Documentation
¶
Overview ¶
Package segmenter provides audio segmentation functionality.
The segmenter reads audio from any supported format (using FFmpeg) and outputs fixed-duration chunks of raw PCM samples. It supports:
- Fixed segment sizes (e.g., 30 seconds)
- Silence-based segmentation (break on silence boundaries)
- Sample rate conversion
- Mono output (single channel)
Use cases include:
- Speech-to-text preprocessing (splitting audio into segments)
- Audio analysis (processing chunks at a time)
- Streaming audio processing
Index ¶
Constants ¶
const ( DefaultSilenceThreshold = 0.01 // Default silence threshold (RMS) DefaultSilenceDuration = time.Millisecond * 500 // Default silence duration MinSegmentDuration = time.Millisecond * 100 // Minimum segment/silence duration )
Variables ¶
This section is empty.
Functions ¶
This section is empty.
Types ¶
type Opt ¶ added in v1.7.6
type Opt func(*opts) error
Opt is a function which applies options to a Segmenter
func WithDefaultSilence ¶ added in v1.8.0
func WithDefaultSilence() Opt
WithDefaultSilence enables silence detection with default threshold and duration. Uses threshold of 0.01 (1% RMS) and silence duration of 500ms.
func WithFFmpegOpt ¶ added in v1.8.0
WithFFmpegOpt wraps an ffmpeg.Opt as a segmenter.Opt for use with segmenter.NewFromReader
func WithSegmentSize ¶ added in v1.7.7
WithSegmentSize sets the target segment duration. Segments will be output when they reach approximately this duration. Minimum is 100ms.
func WithSilenceSize ¶ added in v1.7.7
WithSilenceSize sets the silence duration that triggers a segment boundary. Only takes effect when silence detection is enabled. Minimum is 100ms.

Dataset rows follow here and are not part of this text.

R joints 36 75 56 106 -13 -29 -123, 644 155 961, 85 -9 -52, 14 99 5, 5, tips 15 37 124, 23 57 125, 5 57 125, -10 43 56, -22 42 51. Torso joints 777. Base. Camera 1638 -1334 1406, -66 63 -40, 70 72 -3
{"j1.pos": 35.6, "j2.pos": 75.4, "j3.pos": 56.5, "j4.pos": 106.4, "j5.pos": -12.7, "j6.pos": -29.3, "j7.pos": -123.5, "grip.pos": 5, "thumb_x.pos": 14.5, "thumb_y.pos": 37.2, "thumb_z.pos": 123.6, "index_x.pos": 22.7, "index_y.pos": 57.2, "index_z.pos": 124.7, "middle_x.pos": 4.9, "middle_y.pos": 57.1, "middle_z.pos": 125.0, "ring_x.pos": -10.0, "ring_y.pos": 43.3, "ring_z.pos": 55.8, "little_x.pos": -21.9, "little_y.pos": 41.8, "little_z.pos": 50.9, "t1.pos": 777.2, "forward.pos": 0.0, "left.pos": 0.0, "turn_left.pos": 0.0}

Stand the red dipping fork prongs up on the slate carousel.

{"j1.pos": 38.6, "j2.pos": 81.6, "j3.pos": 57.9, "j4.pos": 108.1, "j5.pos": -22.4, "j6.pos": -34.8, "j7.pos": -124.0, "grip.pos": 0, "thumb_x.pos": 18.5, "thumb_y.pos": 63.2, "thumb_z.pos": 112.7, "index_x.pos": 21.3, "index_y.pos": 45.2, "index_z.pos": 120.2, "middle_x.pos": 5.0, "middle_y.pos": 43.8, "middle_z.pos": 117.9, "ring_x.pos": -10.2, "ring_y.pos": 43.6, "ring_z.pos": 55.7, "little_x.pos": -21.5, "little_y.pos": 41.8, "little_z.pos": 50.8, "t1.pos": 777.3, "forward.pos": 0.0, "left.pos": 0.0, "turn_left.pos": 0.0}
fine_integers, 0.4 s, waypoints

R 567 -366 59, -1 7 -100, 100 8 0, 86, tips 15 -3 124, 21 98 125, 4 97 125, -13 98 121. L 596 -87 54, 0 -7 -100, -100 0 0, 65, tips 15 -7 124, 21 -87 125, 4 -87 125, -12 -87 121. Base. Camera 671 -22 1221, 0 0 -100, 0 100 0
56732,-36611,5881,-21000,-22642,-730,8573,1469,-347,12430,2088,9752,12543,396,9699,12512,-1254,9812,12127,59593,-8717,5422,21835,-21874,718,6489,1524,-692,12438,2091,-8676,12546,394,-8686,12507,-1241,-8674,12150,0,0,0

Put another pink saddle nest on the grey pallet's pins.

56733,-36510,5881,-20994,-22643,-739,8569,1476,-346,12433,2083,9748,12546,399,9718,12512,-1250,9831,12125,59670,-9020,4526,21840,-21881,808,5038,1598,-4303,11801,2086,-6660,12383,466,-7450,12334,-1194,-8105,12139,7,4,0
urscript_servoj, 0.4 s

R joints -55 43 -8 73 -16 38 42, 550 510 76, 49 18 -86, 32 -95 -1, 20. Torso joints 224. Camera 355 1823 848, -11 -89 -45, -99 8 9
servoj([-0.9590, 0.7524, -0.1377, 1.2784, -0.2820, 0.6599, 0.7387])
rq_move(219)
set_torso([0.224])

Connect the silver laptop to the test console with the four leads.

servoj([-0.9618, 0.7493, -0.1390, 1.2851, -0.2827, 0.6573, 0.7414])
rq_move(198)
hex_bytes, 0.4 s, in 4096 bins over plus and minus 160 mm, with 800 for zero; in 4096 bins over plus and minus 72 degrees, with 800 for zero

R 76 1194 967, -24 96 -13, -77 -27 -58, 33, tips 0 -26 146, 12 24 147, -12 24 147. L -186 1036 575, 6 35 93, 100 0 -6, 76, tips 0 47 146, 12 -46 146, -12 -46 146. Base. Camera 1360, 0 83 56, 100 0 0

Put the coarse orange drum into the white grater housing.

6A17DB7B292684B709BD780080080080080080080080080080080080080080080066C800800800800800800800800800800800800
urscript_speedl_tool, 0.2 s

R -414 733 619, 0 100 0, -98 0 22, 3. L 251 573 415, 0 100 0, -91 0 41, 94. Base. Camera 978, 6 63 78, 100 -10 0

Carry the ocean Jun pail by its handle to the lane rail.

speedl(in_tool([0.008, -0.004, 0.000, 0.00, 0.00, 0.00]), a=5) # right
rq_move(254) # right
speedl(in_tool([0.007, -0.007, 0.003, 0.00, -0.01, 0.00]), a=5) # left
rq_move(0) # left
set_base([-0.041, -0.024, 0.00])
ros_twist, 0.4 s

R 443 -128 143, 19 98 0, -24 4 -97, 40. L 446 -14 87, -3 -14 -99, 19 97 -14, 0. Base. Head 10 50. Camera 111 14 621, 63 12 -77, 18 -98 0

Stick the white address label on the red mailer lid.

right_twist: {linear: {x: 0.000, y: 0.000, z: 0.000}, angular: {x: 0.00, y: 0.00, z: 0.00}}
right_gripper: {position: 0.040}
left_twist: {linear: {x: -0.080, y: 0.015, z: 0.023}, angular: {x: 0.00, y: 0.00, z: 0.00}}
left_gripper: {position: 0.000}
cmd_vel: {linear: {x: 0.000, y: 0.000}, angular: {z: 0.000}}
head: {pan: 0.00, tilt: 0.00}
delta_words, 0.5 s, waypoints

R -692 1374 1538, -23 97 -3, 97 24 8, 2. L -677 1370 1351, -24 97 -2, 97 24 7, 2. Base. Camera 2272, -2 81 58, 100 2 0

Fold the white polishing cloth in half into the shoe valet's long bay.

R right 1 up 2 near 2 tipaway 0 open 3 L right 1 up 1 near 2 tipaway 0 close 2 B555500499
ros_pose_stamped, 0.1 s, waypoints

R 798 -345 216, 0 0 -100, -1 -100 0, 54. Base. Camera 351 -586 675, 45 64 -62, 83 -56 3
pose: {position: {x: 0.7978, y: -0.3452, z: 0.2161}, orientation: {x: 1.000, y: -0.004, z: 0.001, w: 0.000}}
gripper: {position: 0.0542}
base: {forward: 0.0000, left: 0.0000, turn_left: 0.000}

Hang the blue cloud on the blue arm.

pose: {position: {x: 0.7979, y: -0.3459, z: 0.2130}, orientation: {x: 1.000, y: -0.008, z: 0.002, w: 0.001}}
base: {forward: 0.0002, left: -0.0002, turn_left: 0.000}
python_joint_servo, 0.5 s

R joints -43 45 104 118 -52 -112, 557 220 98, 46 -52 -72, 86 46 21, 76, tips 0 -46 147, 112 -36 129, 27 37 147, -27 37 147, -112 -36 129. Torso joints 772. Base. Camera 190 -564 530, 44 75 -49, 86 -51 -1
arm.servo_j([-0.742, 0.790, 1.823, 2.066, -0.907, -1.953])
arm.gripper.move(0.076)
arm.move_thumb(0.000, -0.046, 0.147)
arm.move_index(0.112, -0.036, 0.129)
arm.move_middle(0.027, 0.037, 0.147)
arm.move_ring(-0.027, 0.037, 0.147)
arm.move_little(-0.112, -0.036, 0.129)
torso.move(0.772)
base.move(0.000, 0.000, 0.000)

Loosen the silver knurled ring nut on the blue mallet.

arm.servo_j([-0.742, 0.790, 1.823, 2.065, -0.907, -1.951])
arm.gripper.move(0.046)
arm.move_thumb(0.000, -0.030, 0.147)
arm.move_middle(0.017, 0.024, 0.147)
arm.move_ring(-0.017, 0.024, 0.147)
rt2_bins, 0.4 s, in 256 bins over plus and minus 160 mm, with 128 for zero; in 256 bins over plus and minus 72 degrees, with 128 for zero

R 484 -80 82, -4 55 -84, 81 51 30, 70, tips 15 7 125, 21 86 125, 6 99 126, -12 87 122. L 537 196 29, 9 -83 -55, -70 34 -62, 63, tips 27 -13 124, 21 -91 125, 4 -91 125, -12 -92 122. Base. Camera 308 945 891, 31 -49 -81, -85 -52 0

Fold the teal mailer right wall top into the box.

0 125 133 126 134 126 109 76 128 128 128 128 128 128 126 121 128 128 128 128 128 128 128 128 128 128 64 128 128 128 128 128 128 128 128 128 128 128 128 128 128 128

func WithSilenceThreshold ¶ added in v1.8.0
WithSilenceThreshold enables silence detection with a custom threshold. The threshold is the RMS energy level (0.0-1.0) below which audio is considered silence. A typical value is 0.01 (1%).
type SegmentFuncFloat32 ¶
SegmentFuncFloat32 is a callback function which is called for each segment of audio samples. The first argument is the timestamp of the segment start. Return nil to continue, io.EOF to stop early, or any other error to abort.
type SegmentFuncInt16 ¶
SegmentFuncInt16 is a callback function which is called for each segment of audio samples. The first argument is the timestamp of the segment start. Return nil to continue, io.EOF to stop early, or any other error to abort.
type Segmenter ¶
type Segmenter struct {
// contains filtered or unexported fields
}
Segmenter reads audio samples from a reader and segments them into fixed-size chunks. It can be used to process audio samples in chunks for speech recognition, audio analysis, etc.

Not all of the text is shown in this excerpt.